Дым под масками - страница 47
Штефан действительно хотел решить все эти проблемы, но вместо этого надрался и перестал думать о чародее и дирижаблях.
Уходил с бутылкой абрикосового шнапса и большой флягой пылинки. Ему казалось, что он звал Идущую выступать в цирке и предлагал ей лучшее место, какое смог вспомнить. Она смеялась и почему-то отказывалась.
Только у башевой станции Штефан вспомнил, что предлагал ей быть центровой канарейкой.
Он не боялся, что его ограбят или убьют. Может, бесстрашным его делал алкоголь, а может Штефан просто так устал бояться, что вместе со страхом потерял благоразумие.
Или уверенности придавал новый револьвер и ядовитая шпилька, впрочем, это было бы совсем глупо – он давно отвык полагаться на оружие и думал, что главное – рука, которая оружие держит.
А еще он знал, что в Кайзерстате была очень низкая преступность. Он слышал, что в борделях «Механических Пташек» можно совершенно легально пытать и даже убивать. Преступлений, за которые здесь полагалась смертная казнь было больше, чем в любой другой стране, а разбирательства были самыми короткими. Если человеку хотелось пырнуть кого-то ножом, и он имел легальную возможность это сделать, то и ответственность за то, что воспользовался нелегальной, наступала почти сразу.
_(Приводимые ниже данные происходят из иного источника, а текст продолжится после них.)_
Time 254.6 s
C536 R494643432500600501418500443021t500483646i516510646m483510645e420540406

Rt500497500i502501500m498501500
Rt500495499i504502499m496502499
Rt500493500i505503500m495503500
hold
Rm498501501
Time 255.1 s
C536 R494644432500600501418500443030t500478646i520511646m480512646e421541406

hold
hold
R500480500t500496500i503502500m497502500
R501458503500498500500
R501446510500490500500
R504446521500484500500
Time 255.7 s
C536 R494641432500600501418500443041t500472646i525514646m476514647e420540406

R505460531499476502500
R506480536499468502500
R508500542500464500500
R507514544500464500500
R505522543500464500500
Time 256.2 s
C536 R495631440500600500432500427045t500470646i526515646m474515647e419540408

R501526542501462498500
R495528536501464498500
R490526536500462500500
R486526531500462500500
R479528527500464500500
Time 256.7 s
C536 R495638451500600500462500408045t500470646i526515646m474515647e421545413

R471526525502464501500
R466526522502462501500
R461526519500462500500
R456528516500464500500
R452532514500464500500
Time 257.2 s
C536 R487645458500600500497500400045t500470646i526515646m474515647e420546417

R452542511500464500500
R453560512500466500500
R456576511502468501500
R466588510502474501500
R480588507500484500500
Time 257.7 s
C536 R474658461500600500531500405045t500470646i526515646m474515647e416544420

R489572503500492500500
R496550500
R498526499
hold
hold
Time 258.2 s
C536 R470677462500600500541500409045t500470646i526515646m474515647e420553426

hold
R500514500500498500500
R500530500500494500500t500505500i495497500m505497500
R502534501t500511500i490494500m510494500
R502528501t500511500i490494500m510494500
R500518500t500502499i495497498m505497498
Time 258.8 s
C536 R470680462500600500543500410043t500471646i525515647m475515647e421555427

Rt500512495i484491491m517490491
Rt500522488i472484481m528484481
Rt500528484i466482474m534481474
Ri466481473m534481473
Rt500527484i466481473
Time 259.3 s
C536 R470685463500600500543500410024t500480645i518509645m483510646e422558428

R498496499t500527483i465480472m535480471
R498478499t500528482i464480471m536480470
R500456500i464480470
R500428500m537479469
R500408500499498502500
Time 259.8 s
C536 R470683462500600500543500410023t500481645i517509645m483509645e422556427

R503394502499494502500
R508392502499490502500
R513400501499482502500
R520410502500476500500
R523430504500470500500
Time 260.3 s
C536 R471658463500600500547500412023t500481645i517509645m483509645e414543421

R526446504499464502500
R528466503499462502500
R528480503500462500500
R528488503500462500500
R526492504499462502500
Штефан видел в этой риторике очень много слабых мест, но сейчас такое положение было только на руку.
Когда он нашел гостиницу, хмель немного выветрился, и Штефана это не устраивало. Он вспоминал, как девушка плясала на краю сцены, и как Томас раскидывал руки, и между его ладоней тянулась вязкая чернота. Эти подмостки не были эшафотом, их собирали вчера, у Штефана на глазах, но он не мог отделаться от ощущения, что представление было предзнаменованием близкой беды.
Но что ему было делать? Силой тащить Томаса в Гардарику?
Штефан удивительно быстро привык решать все за других. Заботиться о труппе, как о собственных детях. Но если он что и понял, так это то, что людей, стоящих на краю, нужно отпускать. Упрямого Вито, умирающую Пину. Когда Нор Гелоф отравился, Штефан не знал, что делать – они давали представления в Эгберте и ночевали посреди вересковой пустоши. Ближайший город был в сутках пути – либо вперед, либо назад. Он попытался довезти его на фургоне, бросил труппу и реквизит. Через девять часов Нор умер, и Штефан горько раскаивался, что не застрелил его сразу.
Потому, что они опоздали и сорвали представление, и потому что из-за него мальчишка промучился лишние девять часов.
После этого он купил паровой экипаж.
Но отпустить Томаса казалось чем-то невозможным. И чтобы совершить это «невозможное» ему требовалось как можно скорее оказаться в номере и догнаться пылинкой с кристаллом.
Но гостиница была заперта. Штефан стучал, тяжело опершись о косяк. В такт его ударам с двери осыпались чешуйки зеленой краски.
Наконец окно сверху с треском распахнулось и над улицей разнесся долгожданный голос хозяйки:
– А ну пшел, урод!
– Я ваш постоялец! – растерялся Штефан, на всякий случай отшатнувшись от двери.
– С потаскухой своей разговаривай, которая с крысами целуется!
– Куда она пошла? А мужчина?!
Женщина сообщила, потом посоветовала ему идти туда же и с грохотом захлопнула окно.
Штефан сел на ступеньки и задумался. В глаза бил назойливый зеленый свет, видимо, гирлянда на чьей-то двери.
Он не знал, как искать Хезер среди ночи и в подпитии. Можно, конечно, бродить по улицам и звать ее, но тогда его, скорее всего, просто заберут жандармы. Платить штраф и ночевать в камере ему не хотелось.